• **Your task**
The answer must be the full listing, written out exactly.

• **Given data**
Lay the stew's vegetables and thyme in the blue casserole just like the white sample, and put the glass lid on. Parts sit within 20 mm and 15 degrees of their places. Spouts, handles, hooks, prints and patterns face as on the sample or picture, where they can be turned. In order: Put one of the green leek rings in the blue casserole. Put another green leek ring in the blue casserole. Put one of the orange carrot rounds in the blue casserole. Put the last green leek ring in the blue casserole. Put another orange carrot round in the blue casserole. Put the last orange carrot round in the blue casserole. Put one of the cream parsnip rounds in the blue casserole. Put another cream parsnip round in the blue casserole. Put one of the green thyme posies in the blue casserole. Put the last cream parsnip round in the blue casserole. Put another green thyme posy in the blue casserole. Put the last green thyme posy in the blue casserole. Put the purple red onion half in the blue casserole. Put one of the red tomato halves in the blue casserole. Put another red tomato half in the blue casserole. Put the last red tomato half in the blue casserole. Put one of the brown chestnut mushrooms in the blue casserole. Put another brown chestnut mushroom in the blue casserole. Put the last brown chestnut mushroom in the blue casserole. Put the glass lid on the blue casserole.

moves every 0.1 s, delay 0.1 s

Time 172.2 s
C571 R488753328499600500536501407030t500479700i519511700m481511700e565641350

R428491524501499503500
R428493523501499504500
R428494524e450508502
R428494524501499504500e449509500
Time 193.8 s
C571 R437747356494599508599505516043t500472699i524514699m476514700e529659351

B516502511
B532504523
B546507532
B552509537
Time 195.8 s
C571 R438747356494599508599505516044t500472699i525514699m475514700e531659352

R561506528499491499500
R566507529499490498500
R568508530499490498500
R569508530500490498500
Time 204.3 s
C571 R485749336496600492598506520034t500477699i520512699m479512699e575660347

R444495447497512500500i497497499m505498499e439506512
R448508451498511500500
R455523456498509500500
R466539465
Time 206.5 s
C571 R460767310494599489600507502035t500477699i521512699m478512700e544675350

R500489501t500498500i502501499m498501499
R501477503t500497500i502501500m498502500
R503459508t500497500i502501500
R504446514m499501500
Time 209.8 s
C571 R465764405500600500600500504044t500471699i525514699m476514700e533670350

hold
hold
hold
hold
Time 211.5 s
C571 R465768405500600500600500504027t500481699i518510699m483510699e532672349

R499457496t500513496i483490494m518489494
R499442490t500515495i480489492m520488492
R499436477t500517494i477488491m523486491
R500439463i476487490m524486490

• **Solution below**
Lay the stew's vegetables and thyme in the blue casserole just like the white sample, and put the glass lid on. Parts sit within 20 mm and 15 degrees of their places. Spouts, handles, hooks, prints and patterns face as on the sample or picture, where they can be turned. In order: Put one of the green leek rings in the blue casserole. Put another green leek ring in the blue casserole. Put one of the orange carrot rounds in the blue casserole. Put the last green leek ring in the blue casserole. Put another orange carrot round in the blue casserole. Put the last orange carrot round in the blue casserole. Put one of the cream parsnip rounds in the blue casserole. Put another cream parsnip round in the blue casserole. Put one of the green thyme posies in the blue casserole. Put the last cream parsnip round in the blue casserole. Put another green thyme posy in the blue casserole. Put the last green thyme posy in the blue casserole. Put the purple red onion half in the blue casserole. Put one of the red tomato halves in the blue casserole. Put another red tomato half in the blue casserole. Put the last red tomato half in the blue casserole. Put one of the brown chestnut mushrooms in the blue casserole. Put another brown chestnut mushroom in the blue casserole. Put the last brown chestnut mushroom in the blue casserole. Put the glass lid on the blue casserole.

moves every 0.1 s, delay 0.1 s

Time 172.2 s
C571 R488753328499600500536501407030t500479700i519511700m481511700e565641350

R428491524501499503500
R428493523501499504500
R428494524e450508502
R428494524501499504500e449509500
Time 193.8 s
C571 R437747356494599508599505516043t500472699i524514699m476514700e529659351

B516502511
B532504523
B546507532
B552509537
Time 195.8 s
C571 R438747356494599508599505516044t500472699i525514699m475514700e531659352

R561506528499491499500
R566507529499490498500
R568508530499490498500
R569508530500490498500
Time 204.3 s
C571 R485749336496600492598506520034t500477699i520512699m479512699e575660347

R444495447497512500500i497497499m505498499e439506512
R448508451498511500500
R455523456498509500500
R466539465
Time 206.5 s
C571 R460767310494599489600507502035t500477699i521512699m478512700e544675350

R500489501t500498500i502501499m498501499
R501477503t500497500i502501500m498502500
R503459508t500497500i502501500
R504446514m499501500
Time 209.8 s
C571 R465764405500600500600500504044t500471699i525514699m476514700e533670350

hold
hold
hold
hold
Time 211.5 s
C571 R465768405500600500600500504027t500481699i518510699m483510699e532672349

R499457496t500513496i483490494m518489494
R499442490t500515495i480489492m520488492
R499436477t500517494i477488491m523486491
R500439463i476487490m524486490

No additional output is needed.